Holt watched as she wrote quickly, her head bent, hair shifting lightly in the breeze. He had spent years trying to forget the small things about her. It hadn’t worked nearly as well as he had told himself.
Then her eyes widened.
“The first recent fire,” June said, looking up. “The first one that was officially treated as arson.” Holt already knew where she was going. “It was near the same place as the first fire ten years ago,” she finished.
“Yes.” He nodded once. “Nearly right on top of that spot.”
“The red gas cans are another similarity,” June pointed out, writing again. “They were found in both the recent fires and the ones ten years ago.”
“I think this time they want Willa, Margo, and Rad to back off, ” Holt told her his thoughts on that. “In particular, though, Margo for some reason.”
June’s head came up. “She is being targeted more than Rad and Willa.”
“Yes.” Holt nodded. “It does seem odd. Willa and Rad, at least up until now, haven’t had anything as bad as what has happened to Margo.” His brow creased. “Judy possibly knows something about what happened ten years ago, and getting a job here in Sandpiper Shores helps her to investigate it.”
“Then someone else finds out she is Gilbert’s sister and suspects.” June tapped her notepad. “So they try to get rid of her.”
She wrote that down too.
“I’ve been trying to contact Nigel for days now with no reply.
” Holt leaned his elbows on the table. “I want to know what he can tell me and what led him to believe the case was closed when Willa said it was strange that he’d done it.
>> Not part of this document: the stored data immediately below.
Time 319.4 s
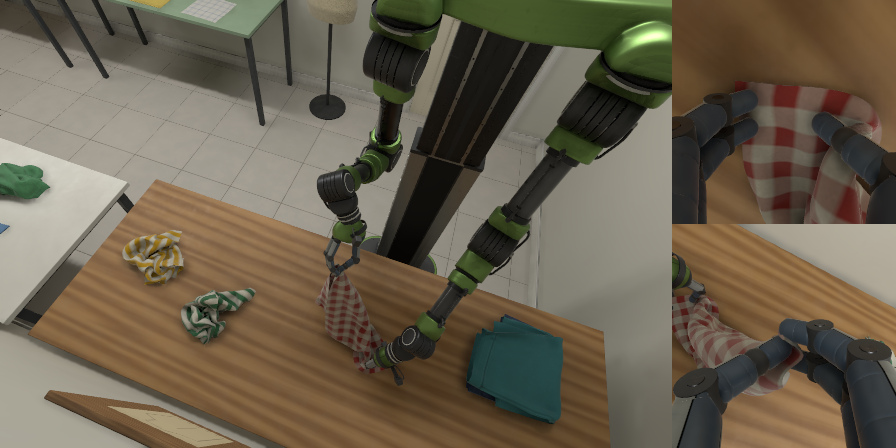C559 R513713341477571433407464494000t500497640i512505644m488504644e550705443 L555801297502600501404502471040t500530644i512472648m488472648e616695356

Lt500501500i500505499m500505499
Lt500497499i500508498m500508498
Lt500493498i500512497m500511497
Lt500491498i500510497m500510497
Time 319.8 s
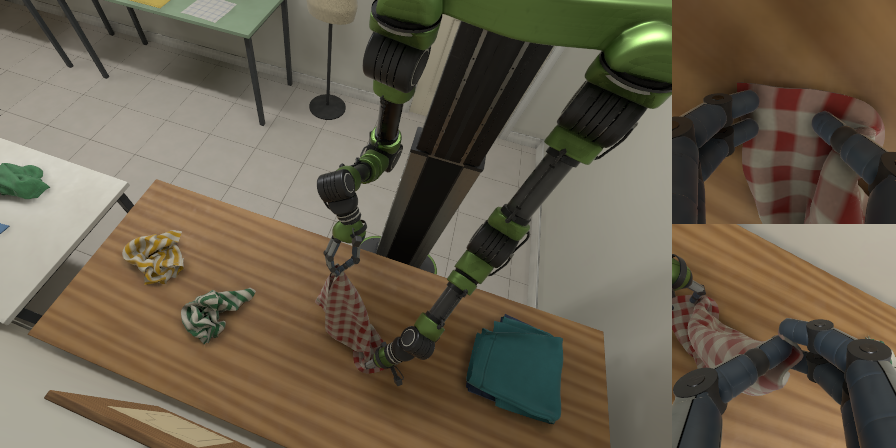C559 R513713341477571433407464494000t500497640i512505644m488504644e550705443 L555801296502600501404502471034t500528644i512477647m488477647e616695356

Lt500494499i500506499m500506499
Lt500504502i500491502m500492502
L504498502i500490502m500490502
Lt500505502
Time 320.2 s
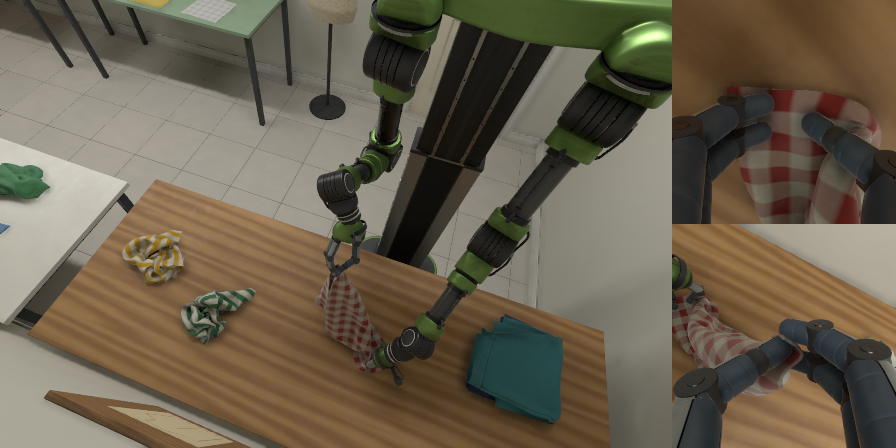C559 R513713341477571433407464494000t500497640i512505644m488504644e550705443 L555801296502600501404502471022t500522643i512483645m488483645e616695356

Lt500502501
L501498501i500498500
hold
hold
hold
” His brow furrowed deeper. “She said he suspected Gilbert had been set up and then suddenly accepted that Gilbert was the culprit, and the case was closed.”
June mirrored him by putting her elbows on the table and leaning in without seeming to notice she had done so.
“I can remember how angry Nigel had been after the fire,” June told him. “The whole town was. But Nigel was determined to find out what had happened.”
“I checked the channel,” Holt said. “You know, Gilbert Fry’s YouTube Channel, Hidden Truths.”
“Oh?” June’s brows rose curiously. “And?”
“Do you know it’s still running?” Holt told her.